First, in the effort to save the Yazidis at the siege of Mount Sinjar in August, Barzani’s KRG was forced to call upon help from the PKK and the PYD—and help arrived. Indeed, fighters from these groups were more effective than the vaunted peshmerga, and their star has since risen amid the newly forming pan-Kurdish national identity. This is exactly the opposite of what the Turks hoped would happen: They wanted the PKK/PYD-type Kurds to be folded beneath the safer wing of the KRG Kurds, but instead the opposite seems to be developing.
Second, even more recently, the Kurds have shown that they have the capability of generating and coordinating a lot of trouble in Turkish cities. The protests of the past few days, demanding Turkish action to save Kobani, recall last year’s Gezi Park demonstrations, which took hold of the AK Party government and shook it but good. Erdogan and Davutoglu know that a coalition of anti-AK forces, recent elections notwithstanding, has the ability to touch off a problem just short of a civil insurrection in scale. The fact that the Turks overreact, in this case leaving 14 killed at last count, only feeds Turkey’s own vulnerability.
So the Turks are screwed if they do and screwed if they don’t. If they enter the war in Syria with boots on the ground, or even if they just allow PKK cadres to enter Syria to fight with the PYD against Da’esh, they will contribute to a form of Kurdish power that, in their view and not entirely without foundation, threatens Turkey’s territorial integrity in the not-that-long run. If they don’t go in and keep preventing PKK cadres from doing so, they risk with the fall of Kobani the near entirety of the Turkish-Syrian frontier coming under pressure from Da’esh control, with all that implies for future Turkish security. Ankara’s humanitarian concerns on Kurdish behalf play no part in any of this—zero, zippo, zilch.
The Syrian Kurds have their own dilemma in this regard.

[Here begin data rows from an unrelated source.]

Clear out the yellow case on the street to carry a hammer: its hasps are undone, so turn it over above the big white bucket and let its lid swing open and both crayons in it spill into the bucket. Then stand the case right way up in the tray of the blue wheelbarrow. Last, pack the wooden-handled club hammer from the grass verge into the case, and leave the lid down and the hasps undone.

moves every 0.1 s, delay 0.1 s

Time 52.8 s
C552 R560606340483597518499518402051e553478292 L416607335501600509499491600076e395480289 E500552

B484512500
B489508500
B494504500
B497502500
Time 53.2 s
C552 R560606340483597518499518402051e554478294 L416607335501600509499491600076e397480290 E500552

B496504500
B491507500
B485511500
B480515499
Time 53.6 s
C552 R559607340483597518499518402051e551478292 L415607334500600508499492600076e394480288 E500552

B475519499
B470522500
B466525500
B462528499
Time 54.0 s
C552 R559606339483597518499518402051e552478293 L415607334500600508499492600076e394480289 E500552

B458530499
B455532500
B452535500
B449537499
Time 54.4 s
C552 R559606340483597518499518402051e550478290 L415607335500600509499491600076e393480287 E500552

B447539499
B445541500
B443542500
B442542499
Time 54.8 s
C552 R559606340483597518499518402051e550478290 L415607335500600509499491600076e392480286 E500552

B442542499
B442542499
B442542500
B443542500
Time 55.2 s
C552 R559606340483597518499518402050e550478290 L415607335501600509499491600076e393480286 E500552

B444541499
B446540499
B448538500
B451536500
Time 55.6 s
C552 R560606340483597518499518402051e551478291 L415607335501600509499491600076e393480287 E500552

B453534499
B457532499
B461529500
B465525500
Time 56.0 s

They don’t want Turkish tanks and artillery roaming around their lands—for fear they won’t leave, and for fear that Ankara will repatriate Arab refugees into those territories to dilute Kurdish control over them. On the other hand, they need help desperately, and they need it now. Only about 3,000 PYD defenders are trying to hold off as many as 10,000 Da’esh attackers.
If I were a PYD decision-maker, I wouldn’t sleep well at night no matter what choice I made. If I were a Turkish decision-maker…ditto. If I were a U.S. decision-maker, I would start my evening by letting go of the conceit that any of these decision-makers are inventing excuses for either doing or not doing what we want them to do (or not do). They don’t need excuses just now. They need courage, foresight, and luck. They certainly don’t need U.S. officials insulting their integrity in public.
What this all comes down to is a case of multiplayer strategic extortion. The Turks won’t fight unless we turn our own guns on the Assad regime; we now seem to be holding back a stronger use of U.S. airpower to push the Turks in. But in turn the PKK/PYD won’t invite the Turks into Syria unless they bend their negotiating stances toward PKK desiderata; yet if they don’t come in under terms the PKK/PYD can stomach, they seem ready to threaten to unhinge, yet again, Turkish domestic tranquility.
So it’s complicated, but it’s not uninteresting. In fact it’s too damned interesting.